Lung cancer is the leading cause of cancer death worldwide among men and the second leading cancer site in women [1]. The high mortality rate of this disease is primarily due to the difficulty of early diagnosis, the high metastatic potential, and the poor responses to chemical therapy and radiotherapy [2]. Unfortunately, the unclear etiology of lung cancer presents a huge challenge for the treatment of lung cancer. Many groups’ results showed that smoking is the most important modifiable risk factor for lung cancer [3-5]. Otherwise, lung cancer susceptibility is also determined by host genetic factors [6, 7]. Infection may play a role in lung cancer, including human papilloma virus (PPV), Epstein-Barr virus, and human immunodeficiency virus (HIV) [8-10]. In addition, there are some biological molecules correlated with the risk of lung cancer such as P-selectin [11] and chondrolectin (CHODL) [12]. Other known risk factors for lung cancer include exposure to several occupational and environmental carcinogens such as asbestos, arsenic, and polycyclic aromatic hydrocarbons [13].
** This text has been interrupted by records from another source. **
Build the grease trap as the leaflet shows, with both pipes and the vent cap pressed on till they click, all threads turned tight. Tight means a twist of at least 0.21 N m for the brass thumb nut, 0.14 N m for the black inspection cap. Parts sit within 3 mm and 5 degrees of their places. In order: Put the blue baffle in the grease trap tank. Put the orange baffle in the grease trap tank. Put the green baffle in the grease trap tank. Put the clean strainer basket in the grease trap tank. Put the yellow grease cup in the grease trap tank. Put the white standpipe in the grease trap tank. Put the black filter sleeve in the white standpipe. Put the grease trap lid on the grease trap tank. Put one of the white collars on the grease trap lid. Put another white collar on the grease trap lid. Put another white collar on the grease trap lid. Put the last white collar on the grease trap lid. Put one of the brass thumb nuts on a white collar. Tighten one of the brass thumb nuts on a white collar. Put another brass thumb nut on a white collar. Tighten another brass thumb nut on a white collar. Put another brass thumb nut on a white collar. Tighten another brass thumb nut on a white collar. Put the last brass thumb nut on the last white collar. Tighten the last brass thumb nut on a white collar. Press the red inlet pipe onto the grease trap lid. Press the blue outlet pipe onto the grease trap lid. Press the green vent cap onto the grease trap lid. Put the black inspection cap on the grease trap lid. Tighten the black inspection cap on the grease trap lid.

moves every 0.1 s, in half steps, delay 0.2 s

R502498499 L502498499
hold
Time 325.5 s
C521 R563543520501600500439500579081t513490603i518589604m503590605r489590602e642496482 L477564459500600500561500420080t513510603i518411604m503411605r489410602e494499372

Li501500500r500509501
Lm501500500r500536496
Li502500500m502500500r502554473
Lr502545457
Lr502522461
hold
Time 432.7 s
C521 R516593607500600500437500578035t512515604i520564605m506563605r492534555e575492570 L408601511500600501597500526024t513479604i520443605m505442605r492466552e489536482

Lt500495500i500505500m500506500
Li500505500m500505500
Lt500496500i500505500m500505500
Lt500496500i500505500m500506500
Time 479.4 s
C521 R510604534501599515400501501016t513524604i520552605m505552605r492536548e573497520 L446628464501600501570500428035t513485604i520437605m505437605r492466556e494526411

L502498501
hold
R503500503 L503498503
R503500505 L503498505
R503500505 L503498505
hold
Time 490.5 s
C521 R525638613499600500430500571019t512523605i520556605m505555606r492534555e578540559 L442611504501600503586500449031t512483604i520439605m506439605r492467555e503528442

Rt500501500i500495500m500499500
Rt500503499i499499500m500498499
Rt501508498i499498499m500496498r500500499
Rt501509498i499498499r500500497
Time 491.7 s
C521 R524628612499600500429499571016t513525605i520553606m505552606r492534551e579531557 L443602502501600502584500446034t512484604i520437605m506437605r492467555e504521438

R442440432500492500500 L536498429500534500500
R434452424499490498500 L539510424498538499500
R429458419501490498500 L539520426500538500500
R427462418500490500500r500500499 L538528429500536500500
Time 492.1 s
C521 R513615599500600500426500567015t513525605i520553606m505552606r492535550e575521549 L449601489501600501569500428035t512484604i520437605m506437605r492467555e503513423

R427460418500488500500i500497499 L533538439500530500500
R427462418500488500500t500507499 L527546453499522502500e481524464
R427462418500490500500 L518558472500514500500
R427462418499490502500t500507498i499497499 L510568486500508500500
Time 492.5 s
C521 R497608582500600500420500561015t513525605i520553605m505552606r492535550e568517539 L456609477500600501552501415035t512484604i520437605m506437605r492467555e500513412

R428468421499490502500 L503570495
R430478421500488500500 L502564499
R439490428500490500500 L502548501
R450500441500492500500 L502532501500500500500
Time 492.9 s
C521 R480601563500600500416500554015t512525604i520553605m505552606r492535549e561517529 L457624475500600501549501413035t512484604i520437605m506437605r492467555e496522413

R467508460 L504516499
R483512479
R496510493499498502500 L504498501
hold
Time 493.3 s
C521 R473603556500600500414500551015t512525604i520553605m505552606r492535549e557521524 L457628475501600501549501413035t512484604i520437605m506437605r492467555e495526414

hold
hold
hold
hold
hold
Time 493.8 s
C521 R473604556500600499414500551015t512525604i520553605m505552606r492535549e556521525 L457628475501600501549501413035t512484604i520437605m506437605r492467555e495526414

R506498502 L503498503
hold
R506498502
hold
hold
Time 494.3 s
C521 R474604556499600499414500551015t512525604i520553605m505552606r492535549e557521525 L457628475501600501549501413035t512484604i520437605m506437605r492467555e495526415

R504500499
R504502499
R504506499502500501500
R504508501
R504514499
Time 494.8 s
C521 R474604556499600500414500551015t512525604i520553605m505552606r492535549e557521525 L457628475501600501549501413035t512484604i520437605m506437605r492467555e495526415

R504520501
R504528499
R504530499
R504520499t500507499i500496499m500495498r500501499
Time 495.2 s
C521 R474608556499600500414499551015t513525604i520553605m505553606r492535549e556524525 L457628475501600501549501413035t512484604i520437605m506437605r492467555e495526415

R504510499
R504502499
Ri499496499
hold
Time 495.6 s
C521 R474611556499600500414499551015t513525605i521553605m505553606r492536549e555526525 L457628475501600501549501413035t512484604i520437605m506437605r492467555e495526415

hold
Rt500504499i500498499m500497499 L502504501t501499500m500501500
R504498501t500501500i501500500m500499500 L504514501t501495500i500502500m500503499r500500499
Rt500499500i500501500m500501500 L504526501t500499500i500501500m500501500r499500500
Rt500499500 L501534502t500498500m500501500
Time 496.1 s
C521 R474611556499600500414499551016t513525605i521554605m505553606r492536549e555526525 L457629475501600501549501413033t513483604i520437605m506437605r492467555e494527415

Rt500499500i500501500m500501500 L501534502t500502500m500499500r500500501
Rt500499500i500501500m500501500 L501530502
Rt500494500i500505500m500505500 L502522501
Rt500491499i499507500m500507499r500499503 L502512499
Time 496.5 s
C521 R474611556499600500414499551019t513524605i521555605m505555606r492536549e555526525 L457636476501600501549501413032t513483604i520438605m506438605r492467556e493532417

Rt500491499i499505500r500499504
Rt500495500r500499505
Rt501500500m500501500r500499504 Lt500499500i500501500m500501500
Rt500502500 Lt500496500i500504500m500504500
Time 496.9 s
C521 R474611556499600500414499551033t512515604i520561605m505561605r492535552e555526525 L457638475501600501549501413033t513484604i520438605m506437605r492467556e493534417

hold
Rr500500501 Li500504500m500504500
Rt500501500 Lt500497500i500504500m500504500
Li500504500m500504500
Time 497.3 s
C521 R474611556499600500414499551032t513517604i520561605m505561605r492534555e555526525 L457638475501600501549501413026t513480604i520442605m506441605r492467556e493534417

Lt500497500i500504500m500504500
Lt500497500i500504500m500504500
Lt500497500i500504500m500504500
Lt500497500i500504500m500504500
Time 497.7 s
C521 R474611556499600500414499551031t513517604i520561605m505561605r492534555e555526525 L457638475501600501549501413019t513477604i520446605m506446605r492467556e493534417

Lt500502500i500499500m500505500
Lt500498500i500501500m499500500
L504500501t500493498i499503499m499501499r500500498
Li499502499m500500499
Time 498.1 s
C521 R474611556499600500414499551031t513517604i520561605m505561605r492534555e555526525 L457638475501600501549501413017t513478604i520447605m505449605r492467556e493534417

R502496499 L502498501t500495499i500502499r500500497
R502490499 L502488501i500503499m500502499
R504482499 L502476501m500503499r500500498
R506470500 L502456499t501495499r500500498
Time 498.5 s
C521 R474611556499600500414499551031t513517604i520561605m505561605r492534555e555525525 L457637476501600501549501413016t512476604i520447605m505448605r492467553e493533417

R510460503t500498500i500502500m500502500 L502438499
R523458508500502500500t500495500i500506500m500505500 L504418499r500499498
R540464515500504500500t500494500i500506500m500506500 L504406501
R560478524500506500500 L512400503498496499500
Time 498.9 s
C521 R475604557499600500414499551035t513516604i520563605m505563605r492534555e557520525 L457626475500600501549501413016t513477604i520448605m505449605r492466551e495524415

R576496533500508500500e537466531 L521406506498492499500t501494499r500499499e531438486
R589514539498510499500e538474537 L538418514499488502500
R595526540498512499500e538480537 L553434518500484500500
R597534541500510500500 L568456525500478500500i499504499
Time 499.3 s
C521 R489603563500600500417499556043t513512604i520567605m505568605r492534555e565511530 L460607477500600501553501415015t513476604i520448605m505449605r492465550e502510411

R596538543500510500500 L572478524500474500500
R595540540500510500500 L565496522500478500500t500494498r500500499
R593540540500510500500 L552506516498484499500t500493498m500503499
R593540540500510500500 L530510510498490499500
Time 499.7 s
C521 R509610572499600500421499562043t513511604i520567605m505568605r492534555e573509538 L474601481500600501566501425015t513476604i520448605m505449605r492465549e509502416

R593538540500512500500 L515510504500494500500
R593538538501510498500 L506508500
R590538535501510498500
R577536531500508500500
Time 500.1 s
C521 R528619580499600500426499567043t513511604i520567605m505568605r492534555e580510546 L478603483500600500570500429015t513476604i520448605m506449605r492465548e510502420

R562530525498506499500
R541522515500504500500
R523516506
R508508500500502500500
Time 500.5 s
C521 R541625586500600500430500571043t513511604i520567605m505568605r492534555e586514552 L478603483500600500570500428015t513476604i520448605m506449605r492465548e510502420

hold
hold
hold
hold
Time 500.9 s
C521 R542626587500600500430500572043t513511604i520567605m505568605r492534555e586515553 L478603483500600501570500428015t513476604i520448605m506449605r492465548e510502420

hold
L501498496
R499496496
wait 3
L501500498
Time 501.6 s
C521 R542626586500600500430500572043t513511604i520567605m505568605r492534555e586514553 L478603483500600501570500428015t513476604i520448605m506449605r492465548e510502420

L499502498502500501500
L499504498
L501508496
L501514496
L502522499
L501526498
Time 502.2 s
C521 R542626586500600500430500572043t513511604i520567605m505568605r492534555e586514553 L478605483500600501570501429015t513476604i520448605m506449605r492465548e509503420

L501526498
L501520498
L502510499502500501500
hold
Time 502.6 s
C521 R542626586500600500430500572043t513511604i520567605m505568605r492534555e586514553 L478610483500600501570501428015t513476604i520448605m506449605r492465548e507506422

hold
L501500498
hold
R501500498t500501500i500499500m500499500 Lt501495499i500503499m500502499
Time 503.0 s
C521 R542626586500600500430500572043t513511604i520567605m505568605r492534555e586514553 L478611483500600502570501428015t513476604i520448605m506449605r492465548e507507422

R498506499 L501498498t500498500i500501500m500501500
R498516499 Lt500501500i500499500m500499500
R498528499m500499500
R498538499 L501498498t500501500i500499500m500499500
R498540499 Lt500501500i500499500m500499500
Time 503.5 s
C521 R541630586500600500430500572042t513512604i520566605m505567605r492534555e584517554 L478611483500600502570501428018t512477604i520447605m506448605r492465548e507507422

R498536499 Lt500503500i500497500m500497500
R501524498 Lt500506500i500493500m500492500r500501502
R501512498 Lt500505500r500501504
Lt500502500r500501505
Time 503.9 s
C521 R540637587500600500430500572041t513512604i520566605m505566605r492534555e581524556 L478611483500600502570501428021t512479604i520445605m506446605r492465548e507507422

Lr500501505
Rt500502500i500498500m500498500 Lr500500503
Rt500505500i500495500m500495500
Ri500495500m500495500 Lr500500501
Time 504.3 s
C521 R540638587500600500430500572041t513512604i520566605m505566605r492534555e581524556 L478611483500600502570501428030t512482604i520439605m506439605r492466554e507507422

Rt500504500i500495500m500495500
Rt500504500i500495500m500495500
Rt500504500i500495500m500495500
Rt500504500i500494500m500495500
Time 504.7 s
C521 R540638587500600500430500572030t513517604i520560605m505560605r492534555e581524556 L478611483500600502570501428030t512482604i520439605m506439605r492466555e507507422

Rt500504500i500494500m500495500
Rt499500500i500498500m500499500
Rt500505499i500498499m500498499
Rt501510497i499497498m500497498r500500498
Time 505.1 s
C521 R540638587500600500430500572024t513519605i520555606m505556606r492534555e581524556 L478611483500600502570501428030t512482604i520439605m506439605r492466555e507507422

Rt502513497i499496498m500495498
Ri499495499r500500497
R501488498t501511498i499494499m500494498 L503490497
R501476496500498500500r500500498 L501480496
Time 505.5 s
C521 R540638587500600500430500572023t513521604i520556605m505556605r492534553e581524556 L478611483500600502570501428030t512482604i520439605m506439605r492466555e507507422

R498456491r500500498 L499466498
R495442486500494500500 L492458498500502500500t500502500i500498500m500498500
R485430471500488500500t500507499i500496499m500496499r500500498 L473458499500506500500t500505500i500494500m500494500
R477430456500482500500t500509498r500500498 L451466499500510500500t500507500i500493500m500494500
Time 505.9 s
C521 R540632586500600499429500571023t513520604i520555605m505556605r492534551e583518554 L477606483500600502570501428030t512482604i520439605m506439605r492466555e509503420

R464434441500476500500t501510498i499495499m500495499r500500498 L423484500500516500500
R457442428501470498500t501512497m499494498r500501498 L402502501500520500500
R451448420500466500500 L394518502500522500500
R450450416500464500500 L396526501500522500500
Recent studies from several groups suggest that lectins may play an important role in a variety of physiological and pathological processes, typically with tumor progression and metastasis. For example, Läubli and Borsig [14] reported that selectins were upregulated the pulmonary metastatic microenvironment is facilitated by P or L-selectin mediated interactions between tumor cells and blood components, which can significantly reduced metastasis. Other groups results also showed that high mannose-binding lectin (MBL) levels were associated with poorer lung cancer survival [15], and low MBL levels increased gastric cancer risk [16]. Additionally, liver sinusoidal endothelial cell lectin (LSECtin) can adhere to colorectal cells and plays an important role in colorectal carcinoma liver metastasis [17]. Recently, our laboratory has been reported that DC-SIGN and DC-SIGNR are low expressions in patients with non-Hodgkin’s lymphoma (NHL) and could be potentially useful in NHL clinical settings [18, 19]. DC-SIGN and DC-SIGNR are novel blood-based molecular markers which can potentially be used for the diagnosis of early stage of colon cancer patients [20]. Therefore, we are interested in the expression of DC-SIGNR in lung cancer patients.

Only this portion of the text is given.